De ce point de vue, Tsukuru est une caricature de Japonais et les dialogues qu’il entretient avec ses divers correspondants un chef-d’œuvre de subtilité romanesque, tant il s’y montre incapable de dire ce dont il souffre, de mettre un mot approprié sur ses apories, jusqu’à ce que, d’un seul coup, au cours d’un voyage en Finlande qui le sèvre opportunément du cocon mortifère du pays natal, la vérité éclate enfin, aussi fulgurante que le geste précis du samouraï fidèle au bushido et qui joue du sabre (ici, le fantastique est réintroduit discrètement, Noire retrouvée pensant que le drame qu’ils ont tous vécu est l’œuvre d’un « démon », mais cette piste n’est pas prolongée).

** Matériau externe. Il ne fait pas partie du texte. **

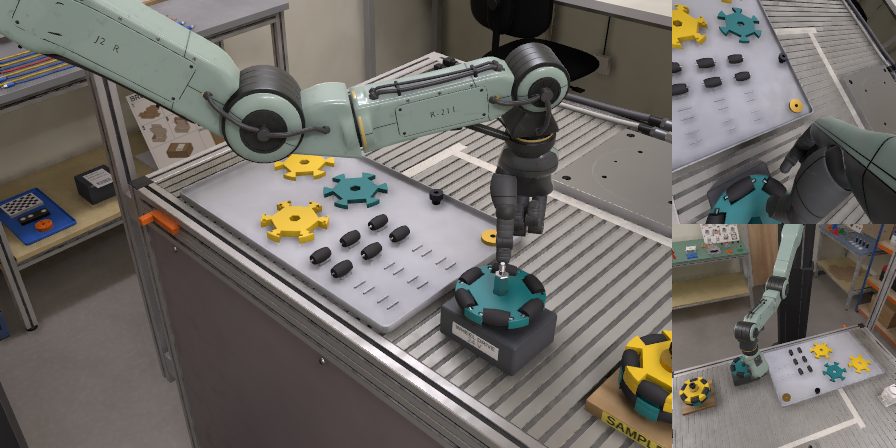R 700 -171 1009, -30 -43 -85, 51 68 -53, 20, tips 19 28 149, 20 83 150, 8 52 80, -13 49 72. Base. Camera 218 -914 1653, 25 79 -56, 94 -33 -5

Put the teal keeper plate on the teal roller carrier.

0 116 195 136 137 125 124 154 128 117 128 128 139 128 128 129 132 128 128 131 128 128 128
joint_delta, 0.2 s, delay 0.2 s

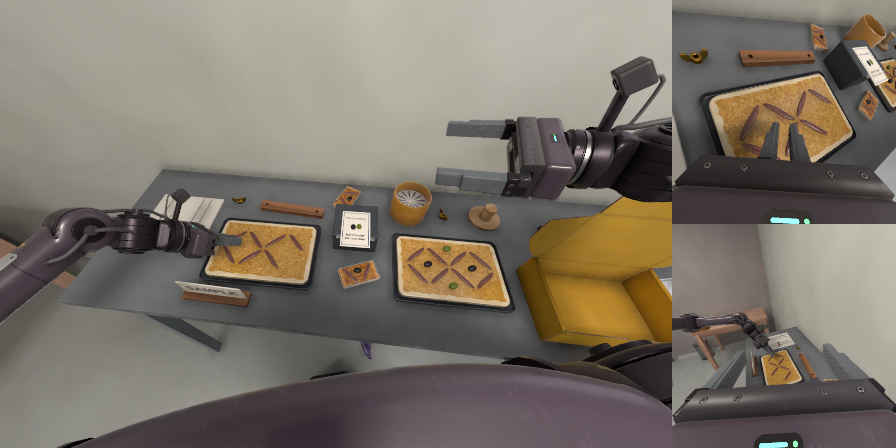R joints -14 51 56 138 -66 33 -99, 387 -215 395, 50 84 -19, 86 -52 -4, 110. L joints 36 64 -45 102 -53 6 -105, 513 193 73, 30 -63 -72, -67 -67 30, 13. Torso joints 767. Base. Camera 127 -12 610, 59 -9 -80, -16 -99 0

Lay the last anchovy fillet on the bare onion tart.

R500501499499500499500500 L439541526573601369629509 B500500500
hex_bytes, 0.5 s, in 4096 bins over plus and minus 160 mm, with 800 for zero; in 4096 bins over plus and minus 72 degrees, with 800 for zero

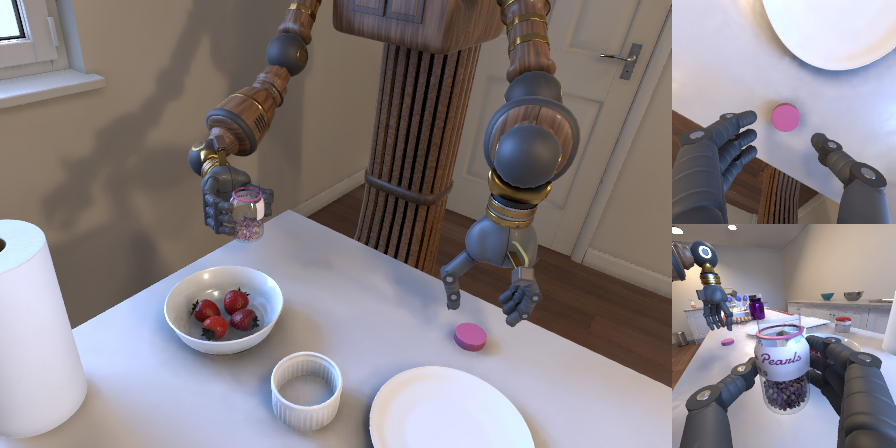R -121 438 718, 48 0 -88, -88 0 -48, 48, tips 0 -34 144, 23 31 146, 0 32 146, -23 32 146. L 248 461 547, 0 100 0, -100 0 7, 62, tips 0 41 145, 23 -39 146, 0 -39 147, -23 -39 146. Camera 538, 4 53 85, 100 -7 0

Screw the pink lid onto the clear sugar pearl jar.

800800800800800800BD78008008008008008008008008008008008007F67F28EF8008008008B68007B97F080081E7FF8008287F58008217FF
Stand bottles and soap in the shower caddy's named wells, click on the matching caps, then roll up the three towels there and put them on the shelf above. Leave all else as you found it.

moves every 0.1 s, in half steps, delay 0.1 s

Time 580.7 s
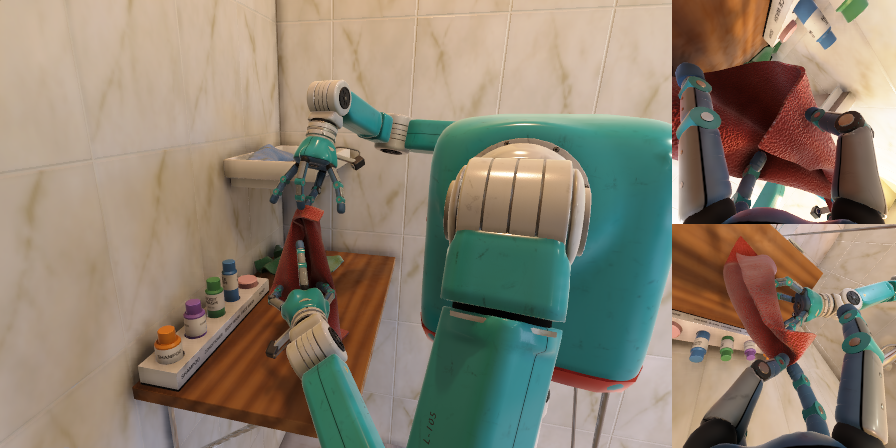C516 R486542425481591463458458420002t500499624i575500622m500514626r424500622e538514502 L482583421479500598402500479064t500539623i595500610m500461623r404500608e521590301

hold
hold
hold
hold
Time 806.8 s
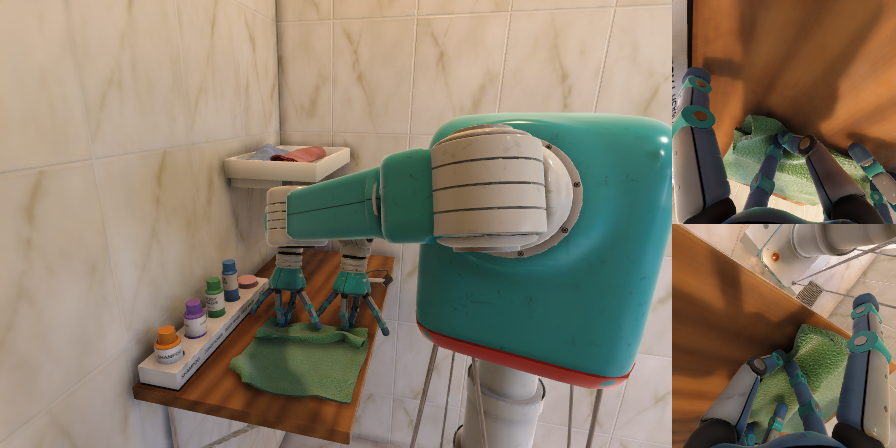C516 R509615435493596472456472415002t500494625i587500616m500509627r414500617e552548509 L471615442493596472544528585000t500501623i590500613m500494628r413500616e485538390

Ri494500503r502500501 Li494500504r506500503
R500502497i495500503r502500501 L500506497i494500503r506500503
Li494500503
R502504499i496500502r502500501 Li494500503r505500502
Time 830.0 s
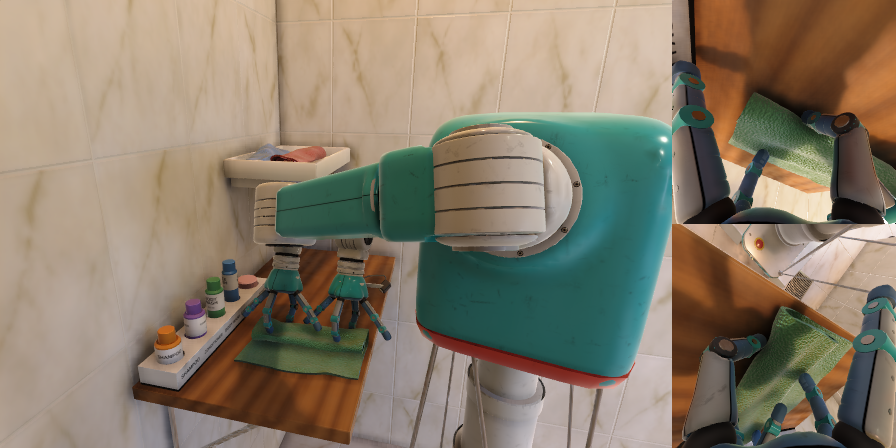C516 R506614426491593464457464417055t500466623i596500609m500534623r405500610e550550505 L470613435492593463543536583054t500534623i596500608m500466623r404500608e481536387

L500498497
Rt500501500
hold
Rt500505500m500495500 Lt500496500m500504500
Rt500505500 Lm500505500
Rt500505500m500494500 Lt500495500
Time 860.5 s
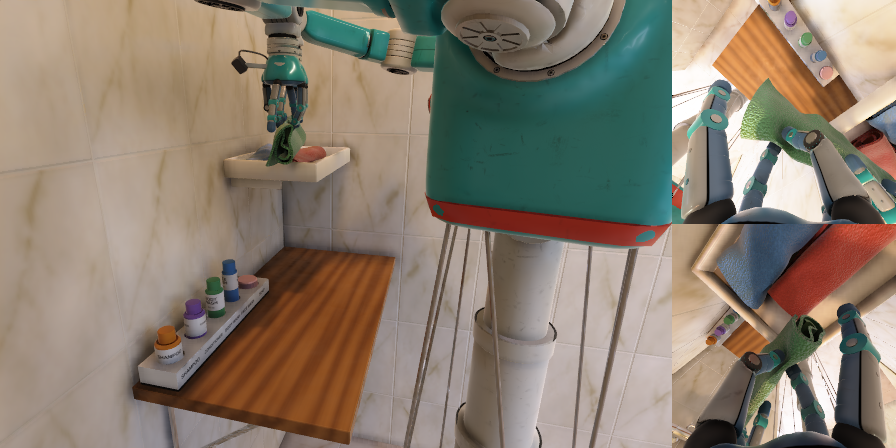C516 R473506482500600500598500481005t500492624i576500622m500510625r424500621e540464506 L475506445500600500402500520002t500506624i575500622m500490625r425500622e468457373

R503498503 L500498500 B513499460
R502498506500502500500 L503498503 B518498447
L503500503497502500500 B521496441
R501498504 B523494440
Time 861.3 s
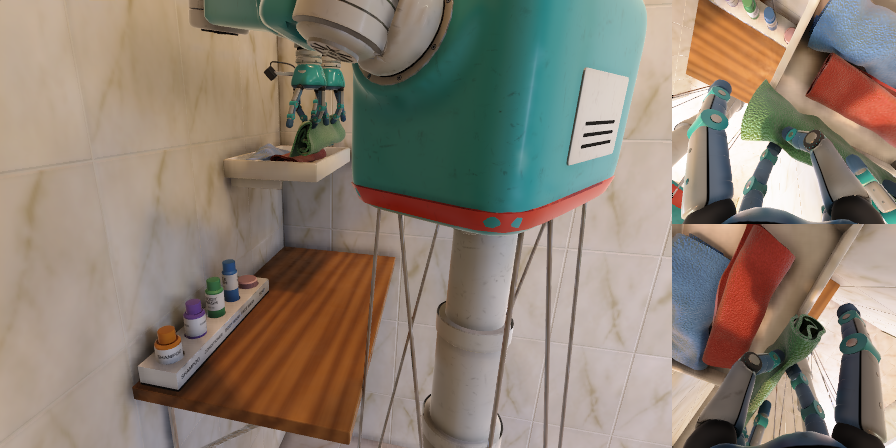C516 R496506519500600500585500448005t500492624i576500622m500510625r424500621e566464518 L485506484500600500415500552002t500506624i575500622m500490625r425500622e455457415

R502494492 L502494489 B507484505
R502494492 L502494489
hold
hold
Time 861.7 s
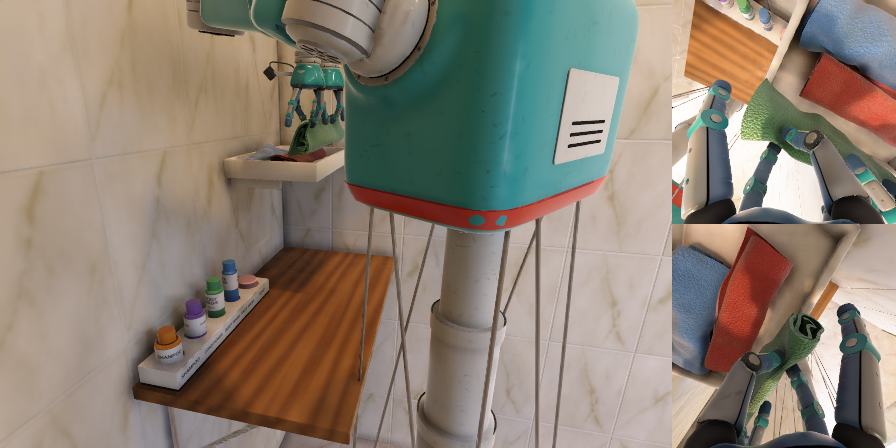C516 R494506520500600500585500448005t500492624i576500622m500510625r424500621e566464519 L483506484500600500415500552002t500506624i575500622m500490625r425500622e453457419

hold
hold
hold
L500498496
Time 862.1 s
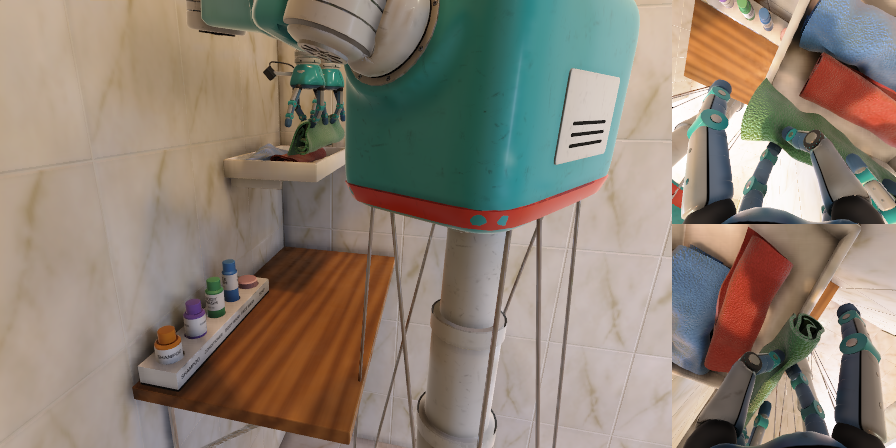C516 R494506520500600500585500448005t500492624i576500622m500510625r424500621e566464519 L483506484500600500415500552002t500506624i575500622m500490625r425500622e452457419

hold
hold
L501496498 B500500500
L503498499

Art de l’enquête, art des dialogues, mais ce livre où un écrivain majeur est au mieux de sa forme va beaucoup plus loin que l’étude psychologique d’un cas clinique. Le mal-être de Tsukuru, l’honnêteté foncière et l’intelligence dont il sait faire preuve enfin pour essayer de s’en sortir, ces soubresauts d’une conscience qui cherche à se délivrer désespérément de ses manques, pourraient seulement dessiner le portrait d’un individu faussement persuadé de son inutilité, en fait profond et attachant. Il n’en est rien et le dernier texte d’un artiste de soixante-cinq ans doit être lu comme la métaphore d’une des plus brillantes cultures du monde qui aujourd’hui, prise dans un étau dont l’une des mâchoires est la poursuite de la mondialisation américanisée, l’autre le retour d’un nationalisme qui a fait la preuve de sa dangerosité, doute d’elle-même et de l’avenir d’un modèle qui ne ressemble à aucun autre. Être japonais, est-ce être condamné à une situation sans équivalent nulle part ? Murakami ne le pense pas.

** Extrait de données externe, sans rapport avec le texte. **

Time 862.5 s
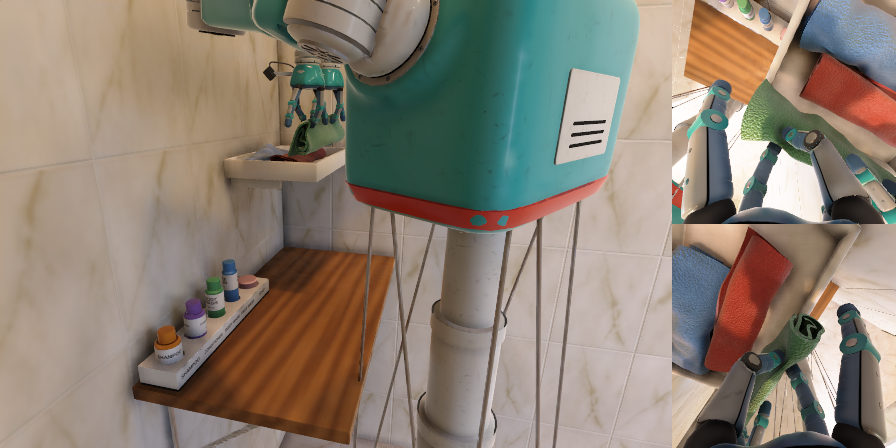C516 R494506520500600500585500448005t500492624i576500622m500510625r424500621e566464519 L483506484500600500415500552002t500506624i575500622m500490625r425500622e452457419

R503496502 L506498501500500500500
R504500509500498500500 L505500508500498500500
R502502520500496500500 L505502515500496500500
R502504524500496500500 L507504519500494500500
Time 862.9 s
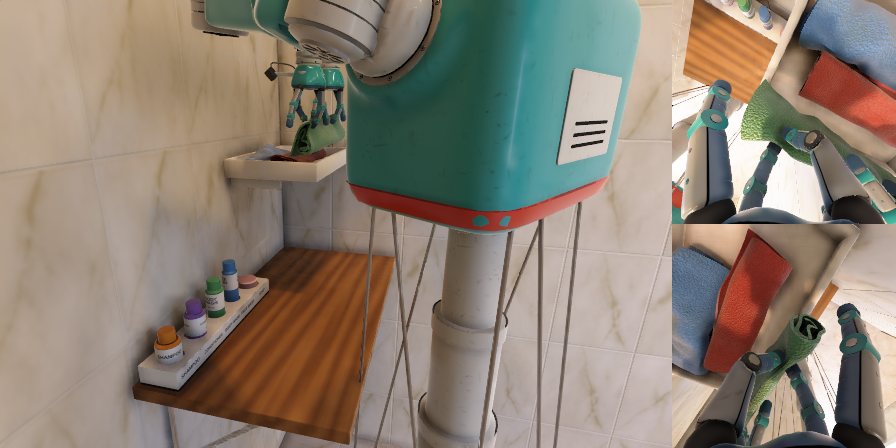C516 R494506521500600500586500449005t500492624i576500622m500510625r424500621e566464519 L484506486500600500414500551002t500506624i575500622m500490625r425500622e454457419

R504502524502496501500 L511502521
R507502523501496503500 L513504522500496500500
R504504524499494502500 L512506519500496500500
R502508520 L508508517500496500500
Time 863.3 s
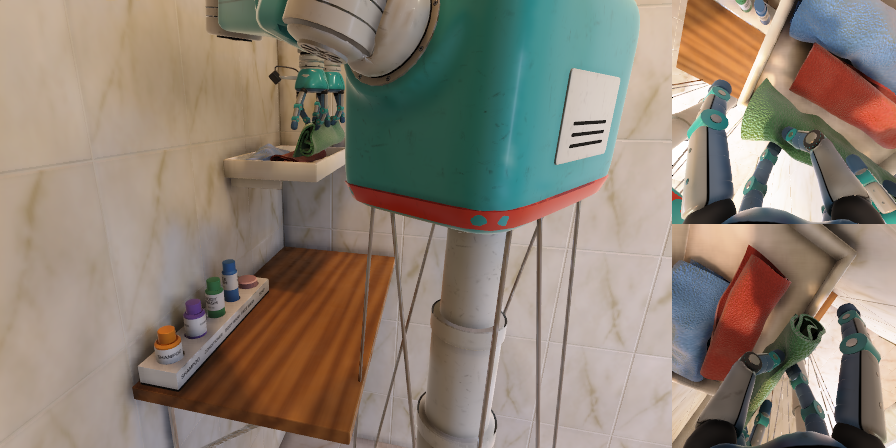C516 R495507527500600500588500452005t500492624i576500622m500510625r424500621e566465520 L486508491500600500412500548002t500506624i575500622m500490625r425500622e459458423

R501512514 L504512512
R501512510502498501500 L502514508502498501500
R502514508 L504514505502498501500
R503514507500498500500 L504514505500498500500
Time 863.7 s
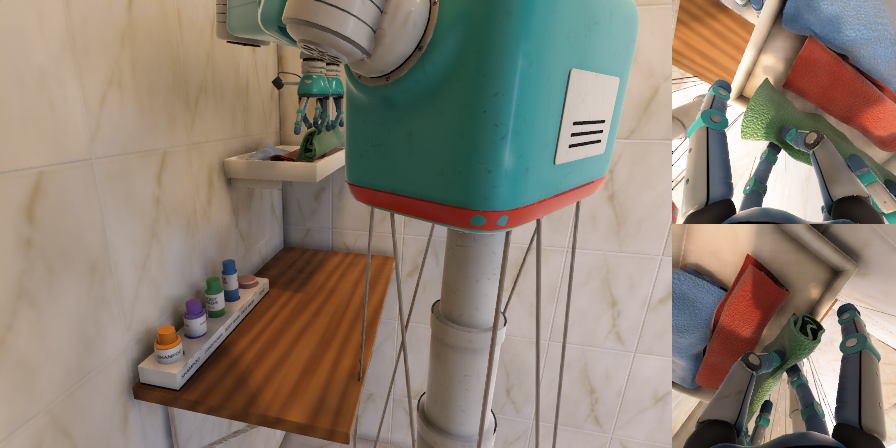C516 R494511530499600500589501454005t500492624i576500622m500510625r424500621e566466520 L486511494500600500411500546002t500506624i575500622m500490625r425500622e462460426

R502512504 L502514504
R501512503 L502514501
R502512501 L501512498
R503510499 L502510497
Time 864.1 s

Tel est, me semble-t-il, le sens qu’on peut donner aux scènes récurrentes où Tsukuru, amateur dès l’enfance de trains et constructeur de gares, va passer ses rares jours de congé sur un banc de Tôkyô Eki, la gare la plus monstrueuse de l’univers. Ce ne sont pas les bâtiments qu’il aime, ni les locomotives qu’il admire, mais ces foules de petits employés, de salary men, qu’un coup d’œil superficiel juge si semblables (et ils le sont en effet, dans ce pays où la mixité ethnique est marginale : mêmes cheveux noirs, mêmes yeux marrons flanqués de lunettes, même attaché-case à la main, même costume occidental tristounet). Pourtant, il s’agit bien d’êtres distincts et chacun d’eux transporte dans sa tête ses complexes personnels et ses rêves. Tsukuru qui se perd dans leur contemplation est l’un d’eux, et par là même l’un de nous. Il est l’image sans le savoir (mais son créateur, lui, le sait) de la dignité de l’humanité déboussolée tout entière, l’humanité décolorée qui ne sait où elle va.